What Drudgery This Mortal Coil?

Dried chilies ready for grinding.

The coronavirus pandemic is changing us. Changes are just beginning. We’re not ready, change is likely permanent, and there’s no going back.

Attempts at social distancing push us to stay home and make constructive use of time. I don’t like what I see in this new awareness.

I’m not talking about our home with a fair share of boomer-style clutter. We seem to be at a point where the richest one percent of the population has extracted as much as they can from the rest of us. We are entering a post-consumer society in which assumptions about the past are out the window.

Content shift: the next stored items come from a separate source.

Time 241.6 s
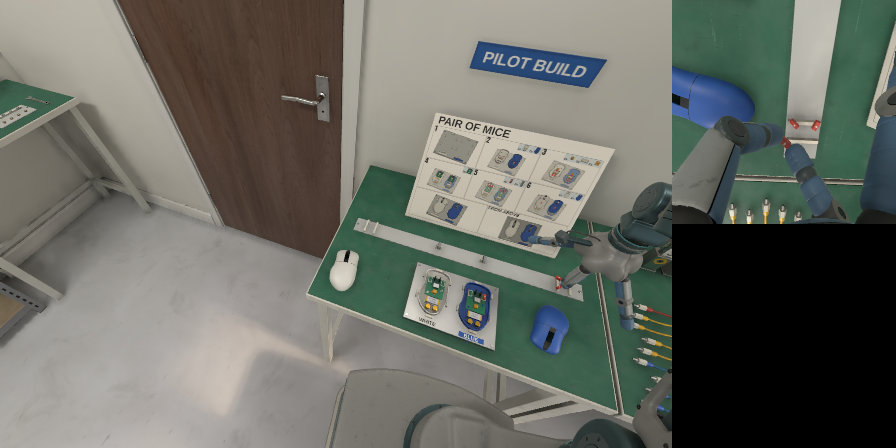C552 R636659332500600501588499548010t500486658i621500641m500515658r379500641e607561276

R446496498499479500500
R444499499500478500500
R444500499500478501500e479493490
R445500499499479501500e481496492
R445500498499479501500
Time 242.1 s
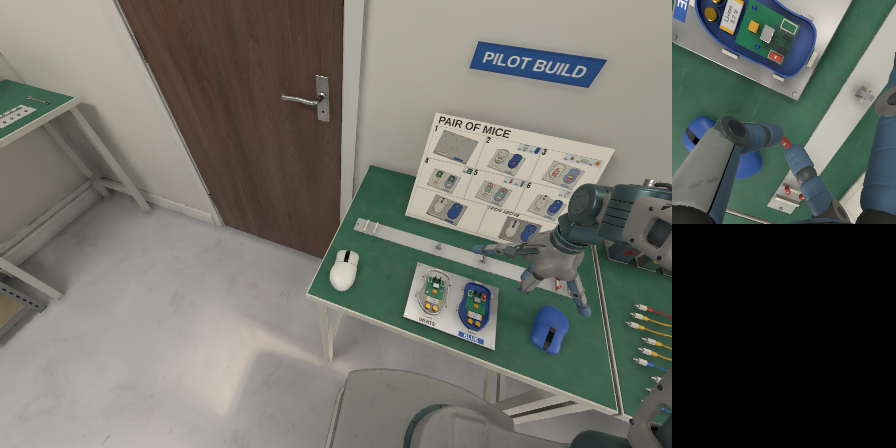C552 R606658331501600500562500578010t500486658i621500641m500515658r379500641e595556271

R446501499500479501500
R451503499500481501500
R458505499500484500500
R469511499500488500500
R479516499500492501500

We’ve been inoculated and gained immunity to everything unrelated to meeting basic needs: the president’s lies and obfuscation, the GOP U.S. Senate lining the pockets of big business, the climate crisis, nuclear annihilation, foreign affairs, you name it. It will take all we have to survive and make ends meet. Other concerns? They are not ours as we hunker down to defend against the coming social apocalypse.

I discussed our tax return with a professional who characterized us as a “low-income household.” I did not know. Translated: anything we paid in federal and state taxes through payroll will be refunded. The tax refunds will go to paying debt incurred during lean times, a quotidian use of the money to be sure. Nothing will be left for the one percent.

So it begins – our life in the post-consumer society. We’d best embrace it. If we can there is hope we can do better than merely survive. If we can’t, what drudgery will be this mortal coil?